After publishing this blog entry, a new article was published about Microsoft's transfer pricing planning and the audit. I discuss that article in my comments below (Comment #4.)
In
United States v. Microsoft, 2020 U.S. Dist. LEXIS 8781 (W.D. Wash. 1/17/20),
here, the district court resolved a contentious summons enforcement proceeding started in December 2014. (See the CourtListener docket entries,
here.) Summons enforcement proceedings are supposed to be “summary in nature.”
United States v. Clarke, 573 U.S. 248, 254 (2014) (citing
United States v. Stuart, 489 U.S. 353, 369 (1989)).
So, why was this summons enforcement proceeding not so summary, taking just over 5 years to resolve? A hint at the answer is the amount of the tax savings involved (perhaps $5 billion over 10 years, achieved at a cost of $10 million (I don't think that planning included tax professional fees)), the promoter tax shelter context (involving one of the prominent bullshit promoter tax shelter players, KPMG, in the early 2000s), and the sheer number of attorneys appearing in the case (many of whom are amici). (For the attorneys, see the CourtListener list which may be reviewed by clicking on the “Parties and Attorneys on the CourtListener docket list above; the Government lists 4 attorneys, Microsoft lists 14 (included terminated attorneys), and the amici attorneys are more than I want to count; the relative imbalance between the attorneys for Government and attorneys for the parties opposing the Government reminds me of the old saying about Texas rangers–one mob, one Ranger; in this case one mob, 4 Government attorneys.)

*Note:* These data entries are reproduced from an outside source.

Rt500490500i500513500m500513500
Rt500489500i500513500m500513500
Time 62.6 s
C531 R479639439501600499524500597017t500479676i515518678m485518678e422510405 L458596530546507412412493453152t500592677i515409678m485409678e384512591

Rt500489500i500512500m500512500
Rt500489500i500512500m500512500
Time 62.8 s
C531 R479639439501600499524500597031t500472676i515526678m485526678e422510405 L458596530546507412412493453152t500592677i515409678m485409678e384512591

Well, there is not much in the case. It is, after all, a summons enforcement proceeding where, once the minimal
Powell standards are met, the summons is enforced.

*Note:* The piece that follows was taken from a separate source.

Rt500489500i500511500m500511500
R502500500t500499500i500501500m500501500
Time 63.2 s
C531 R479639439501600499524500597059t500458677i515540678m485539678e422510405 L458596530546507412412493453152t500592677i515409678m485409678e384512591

United States v. Powell, 379 U.S. 48 (1964). The Court thus early on ordered the summons enforced.
United States v. Microsoft Corp., 154 F. Supp. 3d 1134 (2015). But that left the privilege assertions to be thrashed over, hence the delay.
So, what’s the context for this battle? Not surprisingly, high-dollar transfer pricing cost sharing arrangements that has drawn similar high dollar litigation with loads of attorneys. E.g.,
Altera Corp. v. Commissioner, 926 F.3d 1061 17143 (9th Cir. 2019), reh. en banc den. 941 F.3d 1200 (9th Cir. 2019) (with an analogous melange of attorneys, including amici). As the Microsoft Court said in the most recent opinion (the one linked in the opening paragraph):
Ultimately Microsoft did enter into cost sharing arrangements through technology licensing agreements. Because those cost sharing arrangements were required by law to be arm's length transactions, the design and implementation details are a central focus of the government's examination. The government expresses skepticism that a third party would be likely to enter into the agreements, thereby satisfying the arm's length standard, because the agreements contained several unique provisions. Dkt. #146 at ¶¶ 18-20. While many of the terms changed before and afterward the agreements were to have been formed, they remained favorable for Microsoft's income tax liability. Id. at ¶¶ 9-11. The government believes that the transactions were "designed and implemented for the purpose of avoiding tax." Id. at ¶ 20. n1
n1 The government expresses further skepticism on the basis that the agreements effectively netted the Puerto Rican entity $30 billion for the "routine" reproduction of CDs containing software and did not otherwise have a significant impact on Microsoft's operations. Dkt. #146 at ¶¶ 15-20.
Microsoft maintains that nothing was abnormal about its actions. [*7] Microsoft argues that transfer pricing disputes with the government were prevalent and, "[r]ecognizing the inevitability of an [Internal Revenue Service ("IRS")] challenge, Microsoft was determined to be adequately prepared to defend these cost sharing arrangements." Dkt. #140 at 6; see also Dkt. #143 at ¶ 23. To this end, and because of the complexity of facts relevant to corporate international tax, Microsoft employed KPMG "to help the lawyers provide legal advice" and to give its own tax advice. Dkt. #140 at 1; Dkt. #143 at ¶¶ 7, 10. Mr. Boyle, then Microsoft's Corporate Vice President and Tax Counsel, maintains that the materials at issue were prepared for his use and that they were "prepared in anticipation of an administrative dispute or litigation with the IRS over the Puerto Rican cost sharing arrangement, the pricing of the software sales to Microsoft, and other issues expected to be in dispute relating to those transactions." Dkt. #143 at ¶ 23.